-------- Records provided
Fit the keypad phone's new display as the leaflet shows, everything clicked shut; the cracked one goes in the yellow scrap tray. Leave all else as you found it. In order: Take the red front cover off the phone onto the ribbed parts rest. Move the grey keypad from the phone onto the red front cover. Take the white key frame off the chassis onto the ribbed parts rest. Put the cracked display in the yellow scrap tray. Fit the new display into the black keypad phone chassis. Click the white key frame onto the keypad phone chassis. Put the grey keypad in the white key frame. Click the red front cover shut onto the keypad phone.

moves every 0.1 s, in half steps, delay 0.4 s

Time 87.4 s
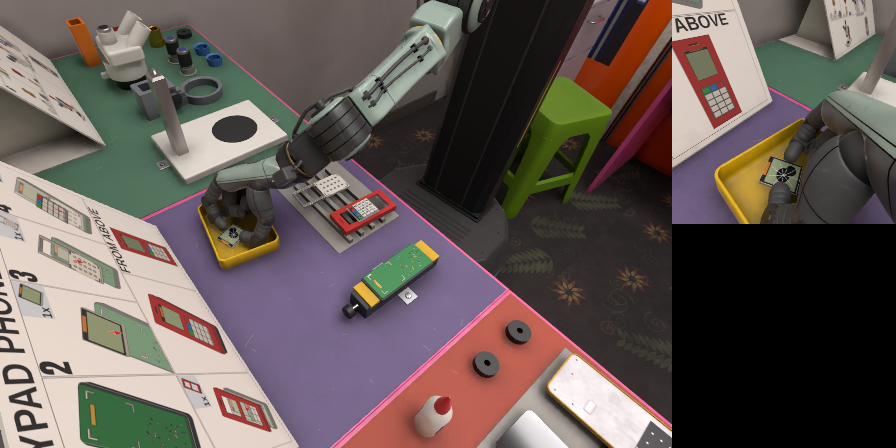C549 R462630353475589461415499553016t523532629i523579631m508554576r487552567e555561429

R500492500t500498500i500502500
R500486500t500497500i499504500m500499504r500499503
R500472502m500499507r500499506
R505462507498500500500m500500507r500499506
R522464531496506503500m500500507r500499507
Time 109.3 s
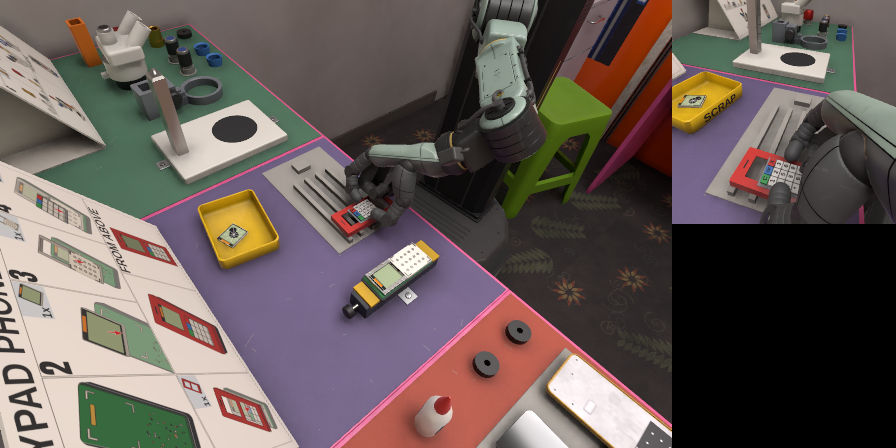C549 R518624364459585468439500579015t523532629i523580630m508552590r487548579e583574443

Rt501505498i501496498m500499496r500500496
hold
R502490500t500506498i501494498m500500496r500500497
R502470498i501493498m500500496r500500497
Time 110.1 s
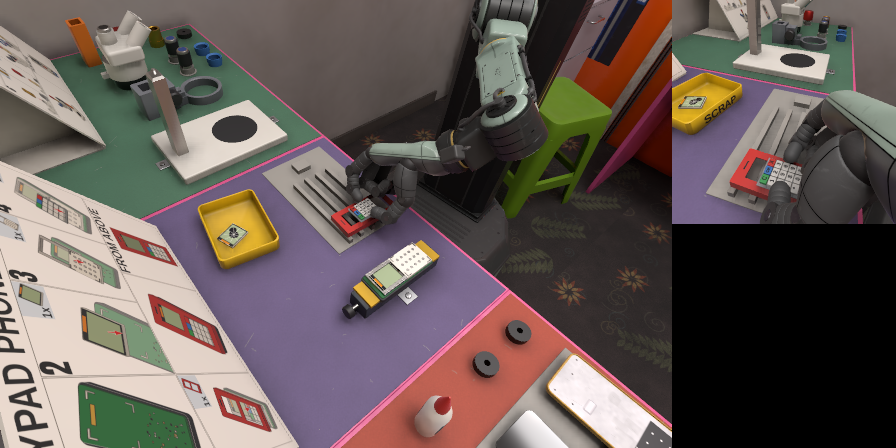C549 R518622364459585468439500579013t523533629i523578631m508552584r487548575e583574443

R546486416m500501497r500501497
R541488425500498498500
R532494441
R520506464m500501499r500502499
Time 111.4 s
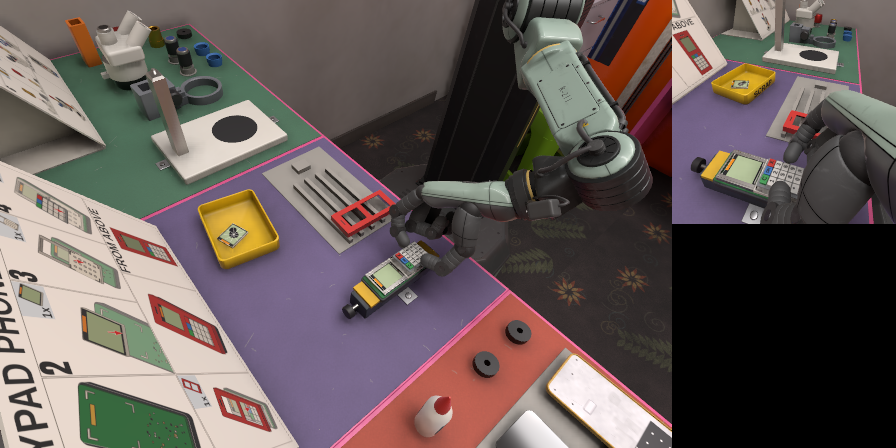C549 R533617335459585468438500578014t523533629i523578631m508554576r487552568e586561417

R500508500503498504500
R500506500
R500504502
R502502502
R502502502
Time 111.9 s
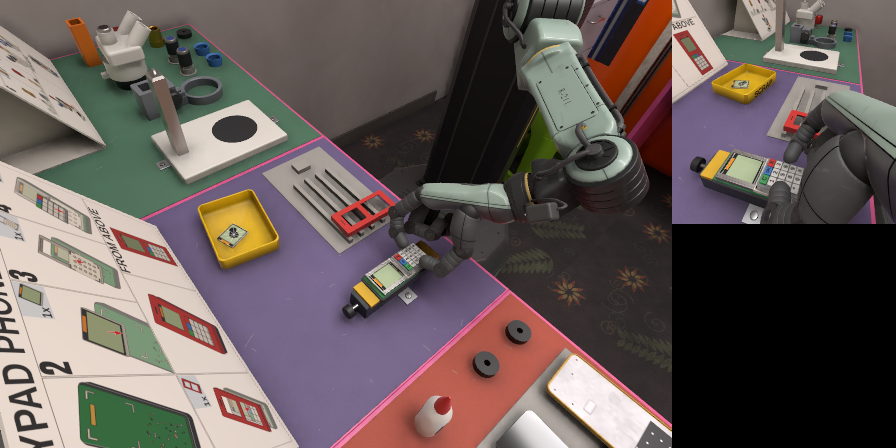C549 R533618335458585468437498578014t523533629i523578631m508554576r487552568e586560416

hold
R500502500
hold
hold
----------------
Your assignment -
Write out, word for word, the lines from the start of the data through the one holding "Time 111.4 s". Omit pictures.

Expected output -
Fit the keypad phone's new display as the leaflet shows, everything clicked shut; the cracked one goes in the yellow scrap tray. Leave all else as you found it. In order: Take the red front cover off the phone onto the ribbed parts rest. Move the grey keypad from the phone onto the red front cover. Take the white key frame off the chassis onto the ribbed parts rest. Put the cracked display in the yellow scrap tray. Fit the new display into the black keypad phone chassis. Click the white key frame onto the keypad phone chassis. Put the grey keypad in the white key frame. Click the red front cover shut onto the keypad phone.

moves every 0.1 s, in half steps, delay 0.4 s

Time 87.4 s
C549 R462630353475589461415499553016t523532629i523579631m508554576r487552567e555561429

R500492500t500498500i500502500
R500486500t500497500i499504500m500499504r500499503
R500472502m500499507r500499506
R505462507498500500500m500500507r500499506
R522464531496506503500m500500507r500499507
Time 109.3 s
C549 R518624364459585468439500579015t523532629i523580630m508552590r487548579e583574443

Rt501505498i501496498m500499496r500500496
hold
R502490500t500506498i501494498m500500496r500500497
R502470498i501493498m500500496r500500497
Time 110.1 s
C549 R518622364459585468439500579013t523533629i523578631m508552584r487548575e583574443

R546486416m500501497r500501497
R541488425500498498500
R532494441
R520506464m500501499r500502499
Time 111.4 s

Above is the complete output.